Una última asociación interesante podría ser con las filosofías del lenguaje que se derivan de
la obra del último Wittgenstein. En sus Investigaciones filosóficas, el filósofo austríaco trató de
mostrar que el lenguaje, antes que representación de un estado de cosas determinado (tesis que
había mantenido en su Tractatus), es expresión de una forma de vida compartida y materializada en
reglas, instituciones, usos y costumbres, etc. En ella, y solo en ella, tiene el lenguaje sentido. Me
parece que sería muy estimulante contrastar esas ideas wittgensteinianas con la comprensión
ratzingeriana de la liturgia y de la vida eclesial en general.

3.
La lectura del texto me ha resultado fascinante por muchos motivos: el rigor filosófico y
conceptual, perfectamente aunado con la pasión del creyente; la firmeza en las propias
convicciones, sin caer en la arrogancia o en el desprecio de las posiciones divergentes, sino, todo lo
contrario, procurando comprenderlas en toda su profundidad; la capacidad para identificar los
problemas vitales, y no perderse en cuestiones secundarias, … La lista podría seguir.
Me ha hecho replantearme muchas de mis ideas sobre lo que es la fe cristiana, y creo haber
salido de esta lectura con menos ideas preconcebidas (la incompatibilidad entre razón y fe, entre
tradición y actualidad, etc.), y con una fe más madura y responsable. Solo echaría en falta dos
cuestiones concretas, las cuales ignoro si han recibido tratamiento por parte de Ratzinger en alguna
de sus otras obras: como ya he mencionado, la cuestión del diálogo interreligioso. En estas páginas
sí se ofrecen buenas indicaciones acerca de cómo podría transcurrir un diálogo fructífero entre
creyentes y no-creyentes (y también entre creyentes de las distintas Iglesias cristianas), pero no así
entre creyentes de distintas confesiones, cosa que nuestro mundo parece exigir con cada vez mayor
urgencia.
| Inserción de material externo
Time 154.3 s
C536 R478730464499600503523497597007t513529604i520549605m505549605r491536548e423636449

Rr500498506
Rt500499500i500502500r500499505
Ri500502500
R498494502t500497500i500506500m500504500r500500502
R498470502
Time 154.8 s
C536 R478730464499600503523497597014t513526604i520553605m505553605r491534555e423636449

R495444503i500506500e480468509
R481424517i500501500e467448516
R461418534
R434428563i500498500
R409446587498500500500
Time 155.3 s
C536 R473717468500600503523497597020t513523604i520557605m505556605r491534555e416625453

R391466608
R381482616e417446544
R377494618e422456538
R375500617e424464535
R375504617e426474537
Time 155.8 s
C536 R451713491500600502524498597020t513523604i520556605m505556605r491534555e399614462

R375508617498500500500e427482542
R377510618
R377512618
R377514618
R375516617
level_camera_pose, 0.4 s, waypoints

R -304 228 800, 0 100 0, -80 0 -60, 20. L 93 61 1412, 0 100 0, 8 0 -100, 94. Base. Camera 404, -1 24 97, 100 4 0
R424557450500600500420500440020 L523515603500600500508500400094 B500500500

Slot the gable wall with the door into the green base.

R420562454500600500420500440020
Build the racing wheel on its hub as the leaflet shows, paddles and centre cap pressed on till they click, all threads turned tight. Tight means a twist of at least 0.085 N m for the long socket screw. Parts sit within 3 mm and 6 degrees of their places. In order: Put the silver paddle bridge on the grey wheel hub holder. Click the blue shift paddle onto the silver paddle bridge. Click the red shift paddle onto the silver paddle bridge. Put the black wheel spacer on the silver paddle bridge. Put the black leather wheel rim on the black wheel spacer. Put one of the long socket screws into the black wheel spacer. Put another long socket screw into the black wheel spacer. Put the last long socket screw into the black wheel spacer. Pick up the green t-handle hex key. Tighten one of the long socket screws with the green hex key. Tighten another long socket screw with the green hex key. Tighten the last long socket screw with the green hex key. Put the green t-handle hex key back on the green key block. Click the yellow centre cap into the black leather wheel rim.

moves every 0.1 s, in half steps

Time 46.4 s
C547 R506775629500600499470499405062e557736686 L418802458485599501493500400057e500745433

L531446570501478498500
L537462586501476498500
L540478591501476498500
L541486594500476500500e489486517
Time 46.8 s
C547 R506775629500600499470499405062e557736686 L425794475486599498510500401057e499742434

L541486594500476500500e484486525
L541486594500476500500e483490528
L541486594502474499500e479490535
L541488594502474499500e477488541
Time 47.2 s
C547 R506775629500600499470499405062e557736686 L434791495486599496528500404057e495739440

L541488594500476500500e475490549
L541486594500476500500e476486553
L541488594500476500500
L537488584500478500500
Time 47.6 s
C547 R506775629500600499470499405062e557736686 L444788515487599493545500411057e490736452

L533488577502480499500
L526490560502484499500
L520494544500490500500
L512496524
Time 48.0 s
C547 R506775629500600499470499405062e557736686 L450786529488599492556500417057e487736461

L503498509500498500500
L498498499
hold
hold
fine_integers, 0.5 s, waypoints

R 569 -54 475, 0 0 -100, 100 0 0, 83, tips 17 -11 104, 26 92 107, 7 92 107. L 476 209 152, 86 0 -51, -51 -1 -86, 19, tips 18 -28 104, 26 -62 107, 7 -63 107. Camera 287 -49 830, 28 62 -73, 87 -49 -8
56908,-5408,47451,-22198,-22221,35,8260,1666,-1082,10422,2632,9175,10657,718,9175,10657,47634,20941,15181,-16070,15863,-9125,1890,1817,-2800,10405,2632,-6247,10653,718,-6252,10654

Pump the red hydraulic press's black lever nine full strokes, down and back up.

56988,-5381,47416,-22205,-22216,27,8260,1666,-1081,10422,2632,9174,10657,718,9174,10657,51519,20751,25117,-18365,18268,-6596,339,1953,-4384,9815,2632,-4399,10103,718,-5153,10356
Por último, y en estrecha relación con lo anterior (pues, ciertamente, parece difícil
imaginarse la paz en nuestro mundo sin un entendimiento intercultural), considero que la aportación
que el cristianismo puede realizar a la vida político-social queda algo minimizada. No significa ello
que el cristianismo tenga que convertirse en algún tipo de “ideología”, cosa de la que abominaría
(con razón) Ratzinger, pero sí servir de inspiración para la actuación en este mundo. Una sugerencia
de cómo puede realizarse honestamente y con fidelidad al evangelio dicha inspiración habría sido
un broche de oro para un texto de tanta excelencia teológica como este.